Éparpillés

Moi, ce n’est pas la solitude qui me pèse, c’est l’absence de toi. Ça laisse plein de souvenirs éparpillés un peu partout, dedans et dehors, que je ramasse un à un, jour après jour …

En silence, seule dans une brume à peine éclairée, je dépose dans un lieu étrange des morceaux de nous, figés sur la trame du temps. Trop souvent, encore, je m’y attarde. C’est là où je me réfugie quand des moments se font plus pesants, comme des attentes interminables qui s’effritent inlassablement.

Je m’y ballade pour me réchauffer devant le brasier dévorant de nos ardeurs, de nos désirs inavouables et fougueux. Je m’assois quelques instants dans la ronde de nos délires d’où j’entends l’écho de nos fous rires qui dansent tout autour de moi. Par endroits, il flotte le parfum des marrons chauds, de la confiture de carottes et du thym dans la colline. Et là-bas, perdu dans cette forêt immense à l’odeur forte de terre et des fougères, repose sur des lichens un tronc d’arbre au creux duquel j’ai déposé nos rêves. On raconte qu’un amour impossible entre une elfe et un prince vivrait toujours, caché au plus profond de ces bois. On dit qu’il est infini et qu’il a le pouvoir de retrouver toutes les passions égarées. Qui sait…

J’ai jeté des mots froissés, j’ai trouvé un vase asséché sur le bord d’une fenêtre et des soupirs qui traînaient là. J’ai feuilleté tout plein de bons moments, oubliés au fond d’un vieux tiroir.

J’ai colorié des pages de notre histoire avec des toujours et des jamais.
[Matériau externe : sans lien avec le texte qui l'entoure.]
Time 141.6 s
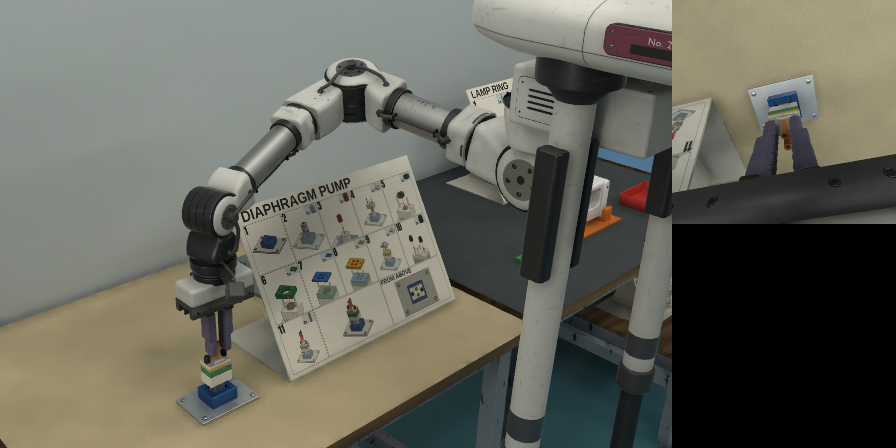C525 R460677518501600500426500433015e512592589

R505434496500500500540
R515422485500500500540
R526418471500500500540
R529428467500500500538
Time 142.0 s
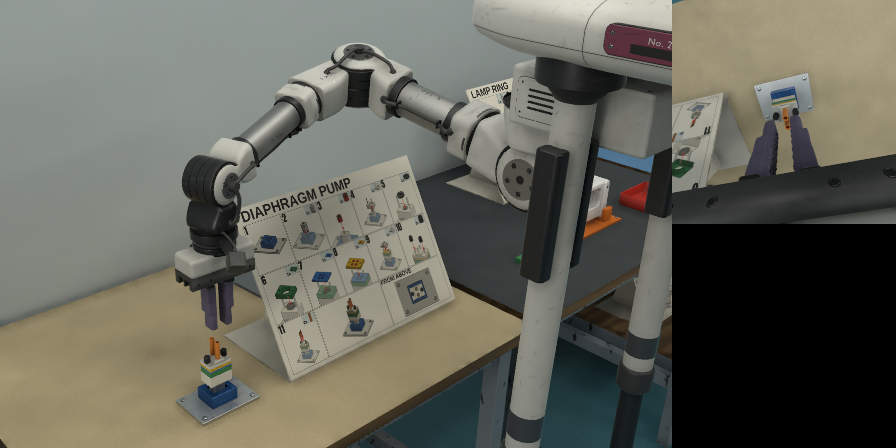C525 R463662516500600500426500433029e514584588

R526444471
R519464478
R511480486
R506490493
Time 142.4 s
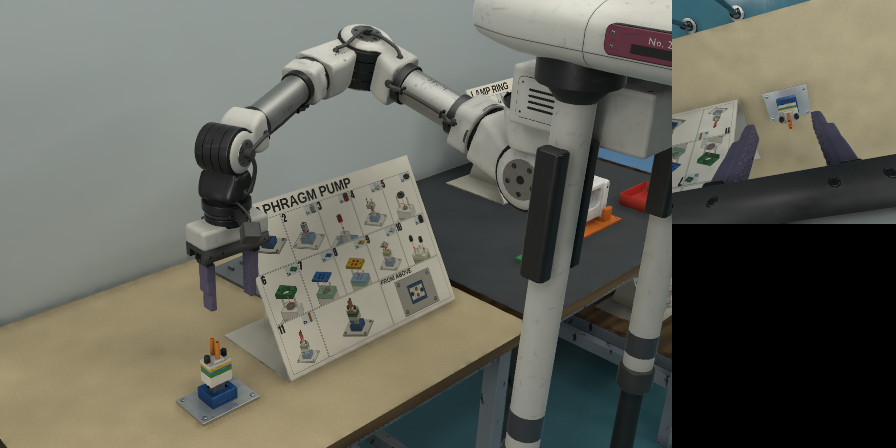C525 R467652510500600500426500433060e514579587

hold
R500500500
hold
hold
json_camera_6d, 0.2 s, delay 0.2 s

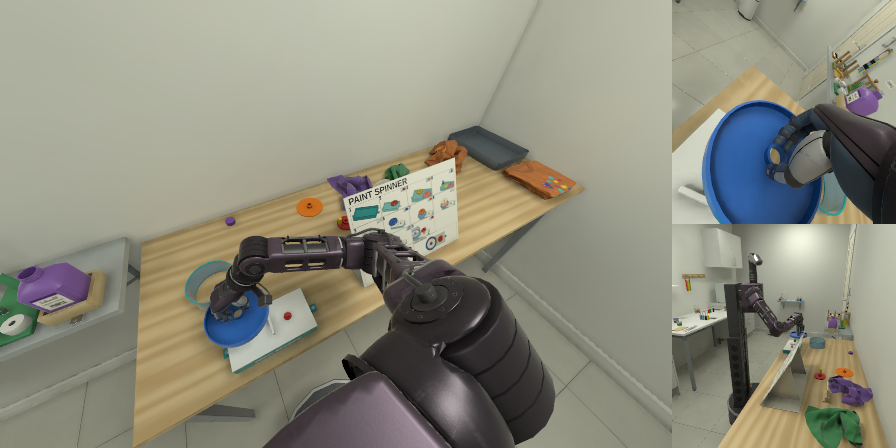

Elles sont parsemées d’étoiles de promesses, peuplées de chuchotements. Des arbres de tendresse s’abreuvent d’une existence aux saveurs sucrées. Ça et là, des arcs-en-ciel de joie, des éclats de sourires, des étincelles de complicité, et quelques taches de café.

Des pages que j’ai tournées, annotées, que j’ai lues et relues, jusqu’à ce point qui devient final quand les mots ne s’écrivent plus.

C’est alors que, au détour d’une pensée, j’ai aperçu mon cœur, recroquevillé sous le poids de la tristesse, tremblant, esseulé. Je l’ai enveloppé de mes bras pour le réchauffer et le réconforter, il s’est blotti et je l’ai porté délicatement pour l’emmener avec moi vers ces horizons gorgés de soleil.

Je ne serai peut-être plus cette bête curieuse et sauvage qui t’amuse avec ses idées pour sauver le monde. Je ne serai peut-être plus cette femme avec cette folle envie d’un nous. Je ne suis plus cette petite fille qui pleure devant l’abandon.

Je sais que je ne dois plus t’aimer.

La fin d’un chapitre, mais pas de mon histoire.